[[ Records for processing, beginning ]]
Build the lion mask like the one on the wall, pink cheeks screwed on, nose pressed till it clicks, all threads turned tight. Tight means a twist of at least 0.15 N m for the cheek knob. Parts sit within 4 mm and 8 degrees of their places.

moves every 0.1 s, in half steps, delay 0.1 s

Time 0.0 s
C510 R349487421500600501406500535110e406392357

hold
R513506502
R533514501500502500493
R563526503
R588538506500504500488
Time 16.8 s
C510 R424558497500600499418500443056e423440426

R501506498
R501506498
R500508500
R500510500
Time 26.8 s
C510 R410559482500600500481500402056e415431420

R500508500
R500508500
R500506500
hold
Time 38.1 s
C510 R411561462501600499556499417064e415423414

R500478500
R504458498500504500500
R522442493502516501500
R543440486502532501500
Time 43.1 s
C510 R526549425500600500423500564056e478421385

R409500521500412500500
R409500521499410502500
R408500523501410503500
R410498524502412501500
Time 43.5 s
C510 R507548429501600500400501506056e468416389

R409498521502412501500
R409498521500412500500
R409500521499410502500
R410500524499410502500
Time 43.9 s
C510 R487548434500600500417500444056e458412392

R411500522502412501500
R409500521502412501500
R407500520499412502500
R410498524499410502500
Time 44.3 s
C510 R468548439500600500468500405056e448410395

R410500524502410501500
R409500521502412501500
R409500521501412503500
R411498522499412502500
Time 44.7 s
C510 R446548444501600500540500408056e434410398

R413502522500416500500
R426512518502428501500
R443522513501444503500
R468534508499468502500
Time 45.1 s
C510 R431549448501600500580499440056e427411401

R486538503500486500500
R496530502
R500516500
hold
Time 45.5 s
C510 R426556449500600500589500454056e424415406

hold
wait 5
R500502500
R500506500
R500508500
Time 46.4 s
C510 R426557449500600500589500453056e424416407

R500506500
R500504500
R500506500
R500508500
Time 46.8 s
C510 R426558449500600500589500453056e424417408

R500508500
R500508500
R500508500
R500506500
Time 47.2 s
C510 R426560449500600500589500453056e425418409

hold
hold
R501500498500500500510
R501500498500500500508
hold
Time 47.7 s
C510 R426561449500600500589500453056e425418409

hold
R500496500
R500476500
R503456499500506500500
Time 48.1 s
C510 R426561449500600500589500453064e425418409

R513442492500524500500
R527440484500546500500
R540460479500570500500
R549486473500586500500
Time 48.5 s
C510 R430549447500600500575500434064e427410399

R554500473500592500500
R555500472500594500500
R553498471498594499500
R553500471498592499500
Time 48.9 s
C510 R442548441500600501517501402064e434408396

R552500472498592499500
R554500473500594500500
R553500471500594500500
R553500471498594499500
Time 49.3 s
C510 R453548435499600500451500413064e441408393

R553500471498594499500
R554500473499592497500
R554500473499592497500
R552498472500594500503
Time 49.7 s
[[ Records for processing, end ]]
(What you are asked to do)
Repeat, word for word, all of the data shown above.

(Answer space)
Build the lion mask like the one on the wall, pink cheeks screwed on, nose pressed till it clicks, all threads turned tight. Tight means a twist of at least 0.15 N m for the cheek knob. Parts sit within 4 mm and 8 degrees of their places.

moves every 0.1 s, in half steps, delay 0.1 s

Time 0.0 s
C510 R349487421500600501406500535110e406392357

hold
R513506502
R533514501500502500493
R563526503
R588538506500504500488
Time 16.8 s
C510 R424558497500600499418500443056e423440426

R501506498
R501506498
R500508500
R500510500
Time 26.8 s
C510 R410559482500600500481500402056e415431420

R500508500
R500508500
R500506500
hold
Time 38.1 s
C510 R411561462501600499556499417064e415423414

R500478500
R504458498500504500500
R522442493502516501500
R543440486502532501500
Time 43.1 s
C510 R526549425500600500423500564056e478421385

R409500521500412500500
R409500521499410502500
R408500523501410503500
R410498524502412501500
Time 43.5 s
C510 R507548429501600500400501506056e468416389

R409498521502412501500
R409498521500412500500
R409500521499410502500
R410500524499410502500
Time 43.9 s
C510 R487548434500600500417500444056e458412392

R411500522502412501500
R409500521502412501500
R407500520499412502500
R410498524499410502500
Time 44.3 s
C510 R468548439500600500468500405056e448410395

R410500524502410501500
R409500521502412501500
R409500521501412503500
R411498522499412502500
Time 44.7 s
C510 R446548444501600500540500408056e434410398

R413502522500416500500
R426512518502428501500
R443522513501444503500
R468534508499468502500
Time 45.1 s
C510 R431549448501600500580499440056e427411401

R486538503500486500500
R496530502
R500516500
hold
Time 45.5 s
C510 R426556449500600500589500454056e424415406

hold
wait 5
R500502500
R500506500
R500508500
Time 46.4 s
C510 R426557449500600500589500453056e424416407

R500506500
R500504500
R500506500
R500508500
Time 46.8 s
C510 R426558449500600500589500453056e424417408

R500508500
R500508500
R500508500
R500506500
Time 47.2 s
C510 R426560449500600500589500453056e425418409

hold
hold
R501500498500500500510
R501500498500500500508
hold
Time 47.7 s
C510 R426561449500600500589500453056e425418409

hold
R500496500
R500476500
R503456499500506500500
Time 48.1 s
C510 R426561449500600500589500453064e425418409

R513442492500524500500
R527440484500546500500
R540460479500570500500
R549486473500586500500
Time 48.5 s
C510 R430549447500600500575500434064e427410399

R554500473500592500500
R555500472500594500500
R553498471498594499500
R553500471498592499500
Time 48.9 s
C510 R442548441500600501517501402064e434408396

R552500472498592499500
R554500473500594500500
R553500471500594500500
R553500471498594499500
Time 49.3 s
C510 R453548435499600500451500413064e441408393

R553500471498594499500
R554500473499592497500
R554500473499592497500
R552498472500594500503
Time 49.7 s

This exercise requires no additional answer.